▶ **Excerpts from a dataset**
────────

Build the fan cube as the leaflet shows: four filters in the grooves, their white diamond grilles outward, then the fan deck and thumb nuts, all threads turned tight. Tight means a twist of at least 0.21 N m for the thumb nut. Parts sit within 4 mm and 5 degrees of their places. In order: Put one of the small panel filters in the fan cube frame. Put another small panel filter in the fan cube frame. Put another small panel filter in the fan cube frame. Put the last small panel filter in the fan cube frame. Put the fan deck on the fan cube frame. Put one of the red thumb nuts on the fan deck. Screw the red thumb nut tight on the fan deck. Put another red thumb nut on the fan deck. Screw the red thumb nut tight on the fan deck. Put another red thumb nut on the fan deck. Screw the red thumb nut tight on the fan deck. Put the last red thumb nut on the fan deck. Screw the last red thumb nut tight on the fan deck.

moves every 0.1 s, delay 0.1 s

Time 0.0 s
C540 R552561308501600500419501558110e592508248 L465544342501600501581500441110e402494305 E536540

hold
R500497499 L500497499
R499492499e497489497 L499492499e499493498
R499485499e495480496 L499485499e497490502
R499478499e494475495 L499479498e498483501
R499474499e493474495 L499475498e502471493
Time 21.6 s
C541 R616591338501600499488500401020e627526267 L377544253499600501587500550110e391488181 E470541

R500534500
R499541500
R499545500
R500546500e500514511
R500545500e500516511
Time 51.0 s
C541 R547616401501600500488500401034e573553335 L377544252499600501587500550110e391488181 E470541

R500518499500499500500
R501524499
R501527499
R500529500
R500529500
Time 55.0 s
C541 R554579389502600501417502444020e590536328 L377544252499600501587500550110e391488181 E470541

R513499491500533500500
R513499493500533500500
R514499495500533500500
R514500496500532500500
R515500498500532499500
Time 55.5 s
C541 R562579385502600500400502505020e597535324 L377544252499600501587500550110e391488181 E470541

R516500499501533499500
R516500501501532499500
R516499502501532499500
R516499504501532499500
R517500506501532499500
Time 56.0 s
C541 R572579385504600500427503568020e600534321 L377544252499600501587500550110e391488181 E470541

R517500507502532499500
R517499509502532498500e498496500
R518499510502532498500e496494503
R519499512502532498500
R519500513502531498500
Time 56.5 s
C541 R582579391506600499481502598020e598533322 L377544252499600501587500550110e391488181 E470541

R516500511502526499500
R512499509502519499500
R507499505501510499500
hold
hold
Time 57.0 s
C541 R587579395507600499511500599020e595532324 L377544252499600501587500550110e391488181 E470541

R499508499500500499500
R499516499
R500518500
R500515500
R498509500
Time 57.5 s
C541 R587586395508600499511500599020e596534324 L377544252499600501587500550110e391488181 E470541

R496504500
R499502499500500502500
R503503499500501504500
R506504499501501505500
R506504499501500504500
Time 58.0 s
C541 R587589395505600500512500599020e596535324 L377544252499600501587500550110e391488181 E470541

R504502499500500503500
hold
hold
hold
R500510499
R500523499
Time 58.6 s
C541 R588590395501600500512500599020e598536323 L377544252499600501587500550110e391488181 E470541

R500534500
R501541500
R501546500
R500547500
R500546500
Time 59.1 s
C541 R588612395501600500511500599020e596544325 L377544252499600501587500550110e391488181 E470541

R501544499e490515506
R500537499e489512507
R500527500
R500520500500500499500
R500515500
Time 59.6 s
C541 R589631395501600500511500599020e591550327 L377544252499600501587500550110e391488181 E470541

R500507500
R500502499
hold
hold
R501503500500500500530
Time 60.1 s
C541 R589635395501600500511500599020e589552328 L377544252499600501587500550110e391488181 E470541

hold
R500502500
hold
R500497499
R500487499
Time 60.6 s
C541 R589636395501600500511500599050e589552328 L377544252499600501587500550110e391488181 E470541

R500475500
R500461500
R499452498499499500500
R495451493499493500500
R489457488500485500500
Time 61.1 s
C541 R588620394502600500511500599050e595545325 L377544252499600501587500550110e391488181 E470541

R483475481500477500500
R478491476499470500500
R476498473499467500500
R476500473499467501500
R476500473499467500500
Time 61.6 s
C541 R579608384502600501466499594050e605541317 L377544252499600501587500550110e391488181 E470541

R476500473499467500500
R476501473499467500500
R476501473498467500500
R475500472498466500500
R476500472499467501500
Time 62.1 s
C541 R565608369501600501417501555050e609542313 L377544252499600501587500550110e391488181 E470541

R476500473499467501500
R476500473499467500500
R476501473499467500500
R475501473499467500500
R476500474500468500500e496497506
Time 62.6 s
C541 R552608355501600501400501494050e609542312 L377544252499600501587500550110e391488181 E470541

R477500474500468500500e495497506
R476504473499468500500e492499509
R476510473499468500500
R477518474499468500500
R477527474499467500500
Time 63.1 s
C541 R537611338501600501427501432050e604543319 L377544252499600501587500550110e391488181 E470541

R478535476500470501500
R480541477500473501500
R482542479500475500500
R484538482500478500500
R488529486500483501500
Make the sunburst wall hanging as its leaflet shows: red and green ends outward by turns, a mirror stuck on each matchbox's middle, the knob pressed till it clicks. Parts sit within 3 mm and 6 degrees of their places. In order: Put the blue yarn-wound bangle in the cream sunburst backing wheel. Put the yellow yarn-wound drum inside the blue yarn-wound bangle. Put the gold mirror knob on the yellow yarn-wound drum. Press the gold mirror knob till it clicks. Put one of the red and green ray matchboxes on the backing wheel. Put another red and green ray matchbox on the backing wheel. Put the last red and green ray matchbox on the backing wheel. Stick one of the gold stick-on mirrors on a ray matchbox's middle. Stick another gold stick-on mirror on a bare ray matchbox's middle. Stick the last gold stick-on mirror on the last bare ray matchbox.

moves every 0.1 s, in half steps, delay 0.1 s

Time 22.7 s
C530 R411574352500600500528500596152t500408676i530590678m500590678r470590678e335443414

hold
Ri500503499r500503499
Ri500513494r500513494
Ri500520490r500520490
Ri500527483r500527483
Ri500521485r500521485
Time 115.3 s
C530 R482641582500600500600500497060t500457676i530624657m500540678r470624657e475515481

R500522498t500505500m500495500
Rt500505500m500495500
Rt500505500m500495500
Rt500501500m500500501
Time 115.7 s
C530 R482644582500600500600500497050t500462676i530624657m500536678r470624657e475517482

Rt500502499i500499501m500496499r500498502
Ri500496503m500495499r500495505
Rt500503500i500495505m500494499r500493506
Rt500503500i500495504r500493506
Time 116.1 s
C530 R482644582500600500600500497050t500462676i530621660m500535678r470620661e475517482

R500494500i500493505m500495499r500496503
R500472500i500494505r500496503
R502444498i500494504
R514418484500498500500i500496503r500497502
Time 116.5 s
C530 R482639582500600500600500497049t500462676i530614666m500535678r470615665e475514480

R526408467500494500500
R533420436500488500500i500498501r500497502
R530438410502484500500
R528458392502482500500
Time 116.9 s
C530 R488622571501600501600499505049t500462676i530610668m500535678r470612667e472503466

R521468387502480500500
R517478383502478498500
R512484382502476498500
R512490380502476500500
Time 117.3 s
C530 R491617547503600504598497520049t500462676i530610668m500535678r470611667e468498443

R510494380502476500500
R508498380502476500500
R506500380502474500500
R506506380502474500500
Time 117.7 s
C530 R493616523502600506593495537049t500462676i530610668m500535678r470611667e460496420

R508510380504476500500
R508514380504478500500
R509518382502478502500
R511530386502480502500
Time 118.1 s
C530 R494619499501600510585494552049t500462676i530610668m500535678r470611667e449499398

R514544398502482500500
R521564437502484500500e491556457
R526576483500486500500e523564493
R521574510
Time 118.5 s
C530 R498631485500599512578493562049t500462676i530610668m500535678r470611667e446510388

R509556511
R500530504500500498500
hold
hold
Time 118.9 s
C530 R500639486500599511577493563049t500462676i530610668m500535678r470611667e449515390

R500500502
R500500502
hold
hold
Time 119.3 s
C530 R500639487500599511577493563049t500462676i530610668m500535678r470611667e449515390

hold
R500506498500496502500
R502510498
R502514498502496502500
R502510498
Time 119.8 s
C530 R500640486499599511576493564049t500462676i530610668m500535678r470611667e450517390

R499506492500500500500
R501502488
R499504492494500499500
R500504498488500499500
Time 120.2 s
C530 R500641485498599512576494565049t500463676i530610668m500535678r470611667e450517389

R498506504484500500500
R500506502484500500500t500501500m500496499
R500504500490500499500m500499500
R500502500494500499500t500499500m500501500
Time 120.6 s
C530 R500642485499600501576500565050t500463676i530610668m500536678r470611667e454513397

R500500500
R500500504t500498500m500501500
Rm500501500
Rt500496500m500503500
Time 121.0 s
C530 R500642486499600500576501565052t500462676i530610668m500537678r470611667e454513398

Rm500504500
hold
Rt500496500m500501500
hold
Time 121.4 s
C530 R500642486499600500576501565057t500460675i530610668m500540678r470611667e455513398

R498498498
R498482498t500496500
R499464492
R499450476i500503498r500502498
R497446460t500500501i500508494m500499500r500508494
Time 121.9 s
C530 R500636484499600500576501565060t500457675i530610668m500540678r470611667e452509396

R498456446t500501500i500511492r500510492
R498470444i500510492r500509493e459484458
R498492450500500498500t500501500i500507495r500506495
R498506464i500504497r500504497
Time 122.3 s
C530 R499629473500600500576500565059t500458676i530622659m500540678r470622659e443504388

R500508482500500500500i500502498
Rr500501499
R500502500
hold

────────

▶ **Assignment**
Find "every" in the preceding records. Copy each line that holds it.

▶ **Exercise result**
moves every 0.1 s, delay 0.1 s
moves every 0.1 s, in half steps, delay 0.1 s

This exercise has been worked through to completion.